Controller rolling restart creates rabbitmq duplicateerror messages and some services do not recover

Bug #1823305 reported by Michele Baldessari
6
This bug affects 1 person
Affects Status Importance Assigned to Milestone
tripleo
Fix Released
High
Damien Ciabrini

Bug Description

In our current controller architecture, rabbitmq message recipients are currently configured to be HA queues mirrored across controllers (for failover), but not durable (not persisted to disk for recoveries on server restart). One logical recipient has typically one master queue, and at least one mirror queue.

When a master queue becomes unavailable, a mirror automatically takes over the master role, as long as it's synchronized (i.e it received all the messages that the previous master queue had).

Publishing a message to a recipient consists in pushing the message to a rabbitmq "exchange", which has "bindings" (i.e. routes) to the master and mirror queues. The message publishing is acknowledged once all connected queues acknowledge its reception.

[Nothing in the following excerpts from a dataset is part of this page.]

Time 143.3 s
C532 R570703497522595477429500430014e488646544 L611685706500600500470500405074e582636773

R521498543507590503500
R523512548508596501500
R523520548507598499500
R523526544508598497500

If one queue replica disappears (e.g. rabbitmq stops, controller node reboots), and reconnects _after_ some messages have been queued and not consumed yet in the remaining replicas, this reconnecting replica will become an "unsynchronized" mirror. As such, it won't be able to take over the Master role automatically if a master failover happens.

So during a rolling restart of all rabbitmq servers, it might happen that all master queues disconnects sequentially, and reconnect as unsynchronized mirrors. In such a case, when the last master disconnects, no mirror can take over the master role, and RabbitMQ deletes all the queues for the logical recipient. However, the important detail is that RabbitMQ _does not_ delete the "bindings" to those queues [1].

At this time, when publishing a message to the original logical recipient, rabbitmq will still receive it in the exchange, try to push it to inexistant queues via the leftover "bindings" and will never acknowledge the publishing, because there's no queue anymore to publish to.

Going back to our OpenStack context: an OpenStack client/service can send a "notification" to many consumers at once (i.e. Pub/Sub idiom) via a "fanout" exchange. Each registered consumer has its own HA queue, which means its own master and mirror queues.

As described above, it might happen that a rolling restart of controller nodes deletes all queues for a consumer. If that consumer never comes back online, the bindings to its queues will linger in the fanout exchange, publishing to this particular consumer will never be acknowledged, and consequently the fanout exchange can never acknowledge the publishing of the message to the OpenStack client.

The OpenStack client is unaware of that condition, so it will retry to publish the same message to the fanout exchange. At that time, some consumers already received and acknowledged the original message, ultimately resulting in the DuplicateMessageError that we experience.

Changed in tripleo:
assignee: nobody → Michele Baldessari (michele)
Changed in tripleo:
milestone: stein-rc1 → train-1
Changed in tripleo:
milestone: train-1 → train-2
Changed in tripleo:
assignee: Michele Baldessari (michele) → Damien Ciabrini (dciabrin)
status: Triaged → In Progress
Revision history for this message
Michele Baldessari (michele) wrote :
Revision history for this message
OpenStack Infra (hudson-openstack) wrote : Fix merged to puppet-tripleo (master)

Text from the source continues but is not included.